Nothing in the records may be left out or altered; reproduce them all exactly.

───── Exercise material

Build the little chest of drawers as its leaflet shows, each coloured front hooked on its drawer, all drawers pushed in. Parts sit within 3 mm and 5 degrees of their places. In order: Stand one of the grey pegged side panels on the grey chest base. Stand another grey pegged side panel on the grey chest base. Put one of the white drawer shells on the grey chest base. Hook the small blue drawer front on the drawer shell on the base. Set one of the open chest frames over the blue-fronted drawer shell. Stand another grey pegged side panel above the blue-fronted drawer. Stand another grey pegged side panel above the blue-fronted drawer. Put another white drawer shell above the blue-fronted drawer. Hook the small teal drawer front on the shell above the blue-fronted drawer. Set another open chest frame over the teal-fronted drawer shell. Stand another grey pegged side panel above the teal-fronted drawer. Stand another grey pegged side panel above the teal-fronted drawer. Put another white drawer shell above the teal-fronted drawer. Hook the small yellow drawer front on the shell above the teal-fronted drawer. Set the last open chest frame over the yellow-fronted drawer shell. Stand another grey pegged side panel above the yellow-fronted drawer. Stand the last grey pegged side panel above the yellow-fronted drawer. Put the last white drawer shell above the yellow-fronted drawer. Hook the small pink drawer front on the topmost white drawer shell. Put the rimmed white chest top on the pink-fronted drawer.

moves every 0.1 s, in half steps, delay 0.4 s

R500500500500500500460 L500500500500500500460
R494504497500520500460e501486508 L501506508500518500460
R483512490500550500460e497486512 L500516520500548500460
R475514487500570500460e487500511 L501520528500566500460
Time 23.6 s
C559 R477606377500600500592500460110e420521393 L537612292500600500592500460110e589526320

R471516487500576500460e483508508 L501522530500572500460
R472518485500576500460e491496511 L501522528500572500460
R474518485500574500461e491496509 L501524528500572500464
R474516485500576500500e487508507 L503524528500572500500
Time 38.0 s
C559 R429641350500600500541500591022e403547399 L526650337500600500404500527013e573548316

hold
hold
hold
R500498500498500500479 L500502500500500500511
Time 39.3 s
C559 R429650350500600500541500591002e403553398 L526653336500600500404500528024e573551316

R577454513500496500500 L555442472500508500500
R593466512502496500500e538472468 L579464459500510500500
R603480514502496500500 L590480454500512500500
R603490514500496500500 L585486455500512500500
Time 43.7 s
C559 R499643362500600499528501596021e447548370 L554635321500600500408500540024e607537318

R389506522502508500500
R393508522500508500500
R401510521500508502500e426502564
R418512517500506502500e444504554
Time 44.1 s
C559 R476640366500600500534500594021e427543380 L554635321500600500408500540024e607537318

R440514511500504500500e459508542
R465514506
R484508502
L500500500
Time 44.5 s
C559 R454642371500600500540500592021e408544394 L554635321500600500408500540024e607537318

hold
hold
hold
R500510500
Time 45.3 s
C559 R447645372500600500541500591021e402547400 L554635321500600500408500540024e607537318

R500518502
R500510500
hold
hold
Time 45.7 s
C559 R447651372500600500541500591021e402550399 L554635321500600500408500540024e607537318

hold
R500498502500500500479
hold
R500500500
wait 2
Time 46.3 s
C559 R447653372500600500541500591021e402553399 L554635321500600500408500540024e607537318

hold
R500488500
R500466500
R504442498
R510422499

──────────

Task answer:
Build the little chest of drawers as its leaflet shows, each coloured front hooked on its drawer, all drawers pushed in. Parts sit within 3 mm and 5 degrees of their places. In order: Stand one of the grey pegged side panels on the grey chest base. Stand another grey pegged side panel on the grey chest base. Put one of the white drawer shells on the grey chest base. Hook the small blue drawer front on the drawer shell on the base. Set one of the open chest frames over the blue-fronted drawer shell. Stand another grey pegged side panel above the blue-fronted drawer. Stand another grey pegged side panel above the blue-fronted drawer. Put another white drawer shell above the blue-fronted drawer. Hook the small teal drawer front on the shell above the blue-fronted drawer. Set another open chest frame over the teal-fronted drawer shell. Stand another grey pegged side panel above the teal-fronted drawer. Stand another grey pegged side panel above the teal-fronted drawer. Put another white drawer shell above the teal-fronted drawer. Hook the small yellow drawer front on the shell above the teal-fronted drawer. Set the last open chest frame over the yellow-fronted drawer shell. Stand another grey pegged side panel above the yellow-fronted drawer. Stand the last grey pegged side panel above the yellow-fronted drawer. Put the last white drawer shell above the yellow-fronted drawer. Hook the small pink drawer front on the topmost white drawer shell. Put the rimmed white chest top on the pink-fronted drawer.

moves every 0.1 s, in half steps, delay 0.4 s

R500500500500500500460 L500500500500500500460
R494504497500520500460e501486508 L501506508500518500460
R483512490500550500460e497486512 L500516520500548500460
R475514487500570500460e487500511 L501520528500566500460
Time 23.6 s
C559 R477606377500600500592500460110e420521393 L537612292500600500592500460110e589526320

R471516487500576500460e483508508 L501522530500572500460
R472518485500576500460e491496511 L501522528500572500460
R474518485500574500461e491496509 L501524528500572500464
R474516485500576500500e487508507 L503524528500572500500
Time 38.0 s
C559 R429641350500600500541500591022e403547399 L526650337500600500404500527013e573548316

hold
hold
hold
R500498500498500500479 L500502500500500500511
Time 39.3 s
C559 R429650350500600500541500591002e403553398 L526653336500600500404500528024e573551316

R577454513500496500500 L555442472500508500500
R593466512502496500500e538472468 L579464459500510500500
R603480514502496500500 L590480454500512500500
R603490514500496500500 L585486455500512500500
Time 43.7 s
C559 R499643362500600499528501596021e447548370 L554635321500600500408500540024e607537318

R389506522502508500500
R393508522500508500500
R401510521500508502500e426502564
R418512517500506502500e444504554
Time 44.1 s
C559 R476640366500600500534500594021e427543380 L554635321500600500408500540024e607537318

R440514511500504500500e459508542
R465514506
R484508502
L500500500
Time 44.5 s
C559 R454642371500600500540500592021e408544394 L554635321500600500408500540024e607537318

hold
hold
hold
R500510500
Time 45.3 s
C559 R447645372500600500541500591021e402547400 L554635321500600500408500540024e607537318

R500518502
R500510500
hold
hold
Time 45.7 s
C559 R447651372500600500541500591021e402550399 L554635321500600500408500540024e607537318

hold
R500498502500500500479
hold
R500500500
wait 2
Time 46.3 s
C559 R447653372500600500541500591021e402553399 L554635321500600500408500540024e607537318

hold
R500488500
R500466500
R504442498
R510422499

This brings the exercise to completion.